3) L’attuale struttura europea con vincoli di deficit fissati prima della più grande recessione degli ultimi 70 anni, il 2008, impedisce qualsiasi politica anticiclica per i Paesi indebitati o per i Paesi crisi. In pratica chi sta male non ha nessun mezzo per tirarsi fuori nemmeno con la migliore buona volontà. La ricetta della Ue per l’Italia nel 2011 è stata, nella sostanza, una politica economica recessiva. I risultati sono sotto gli occhi di tutti.
4) L’Italia deve chiedere una rinegoziazione formale o di fatto dei trattati come condizione necessaria, ma non sufficiente, per far ripartire la crescita. Con questa opzione bisogna fare le cose giuste.

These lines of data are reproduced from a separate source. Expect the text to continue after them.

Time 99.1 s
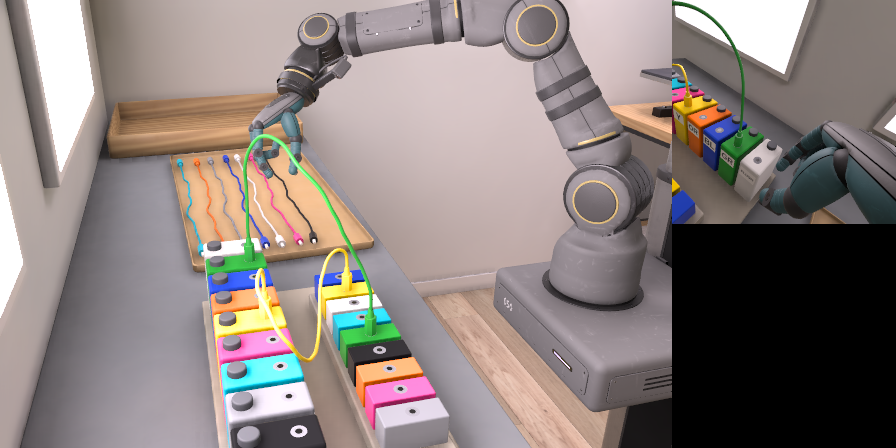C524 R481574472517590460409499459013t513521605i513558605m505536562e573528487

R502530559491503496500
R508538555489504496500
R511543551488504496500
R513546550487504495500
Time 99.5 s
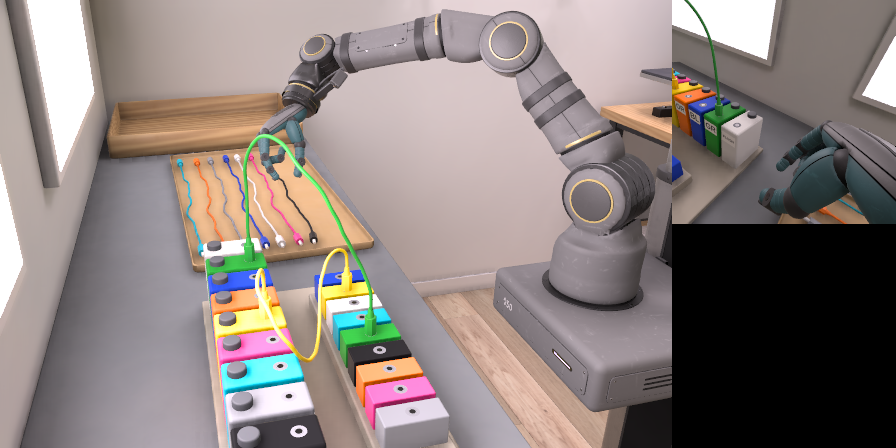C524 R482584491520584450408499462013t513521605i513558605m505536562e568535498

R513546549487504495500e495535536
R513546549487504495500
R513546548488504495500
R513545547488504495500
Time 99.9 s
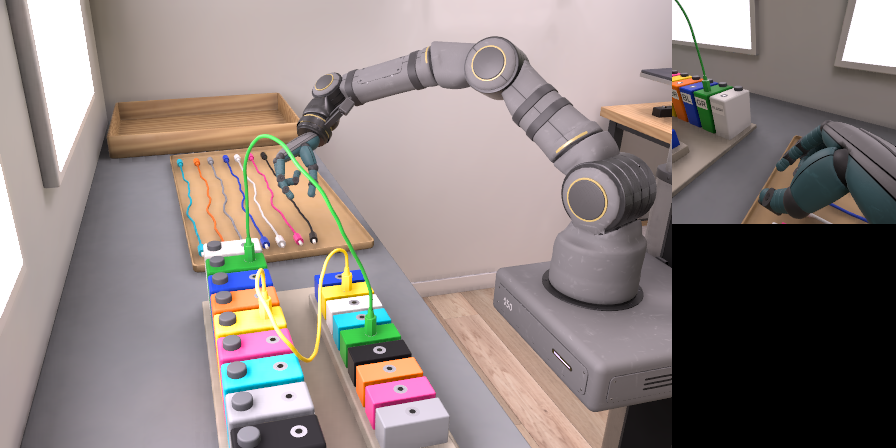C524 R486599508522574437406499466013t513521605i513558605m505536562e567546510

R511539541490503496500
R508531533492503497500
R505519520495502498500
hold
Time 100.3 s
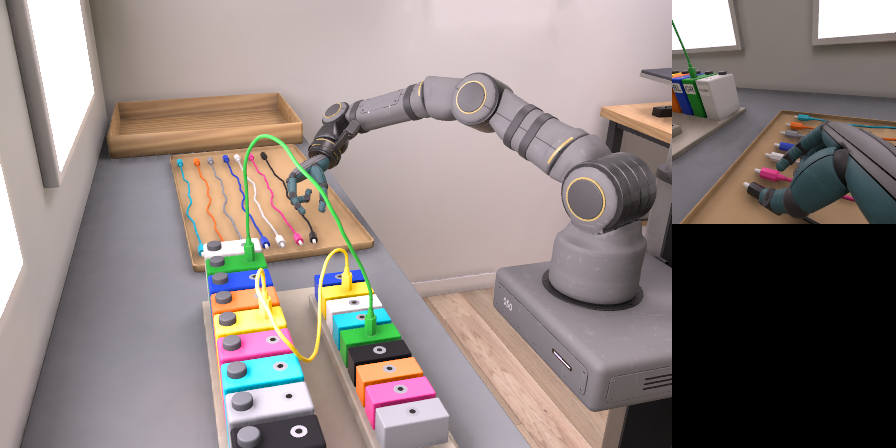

5) Questa richiesta sacrosanta deve avvenire nella consapevolezza degli attuali rapporti di forza, dell’attuale condizione economica italiana e richiede degli alleati dentro o fuori l’Ue; richiede inoltre che le richieste di maggiori deficit siano presentate come responsabili ed effettivamente funzionali a un rilancio degli investimenti. Il rischio vero non è che l’Italia faccia più deficit; il rischio vero è che un Paese che è senza strumenti di sovranità economica e finanziaria sostanziale si lanci allo sbaraglio contro le istituzioni che controllano gli strumenti, comuni, di sovranità sostanziale in modo scriteriato. Si genererebbe la stessa dinamica occorsa in Grecia nel 2015 dove un partito similissimo al Movimento 5 Stelle con richieste equiparabilissime è stato usato per rifilare alla Grecia un surplus di politiche europee. Neanche noi possiamo pensare che le richieste di reddito di cittadinanza di un partito che è perfino contro le metropolitane e che ha come unica ricetta la lotta alla corruzione possano suscitare l’innamoramento dei “mercati”. Richieste giuste, quelle di rinegoziazione dei trattati, rischiano di essere completamente depotenziate dalla “inaffidabilità” di chi se ne fa portavoce e dalla mancanza di credibilità del piano presentato, inclusa l’assenza di alleati che si devono trovare prima e non dopo per fare la battaglia in Europa; si genererebbe un circolo vizioso, un cortocircuito, sui mercati e in Europa che si tradurrebbe, alla fine, in un’ulteriore stretta europea esattamente come successo in Grecia. Con la vittoria di tutti tranne che degli italiani: l’Europa franco-tedesca, i mercati che speculano, chi ritiene che un’Italia forte possa essere un pericolo geopolitico.
La fase è delicata e bisogna stare molto attenti. Anche alle fake news sul prezzo della benzina.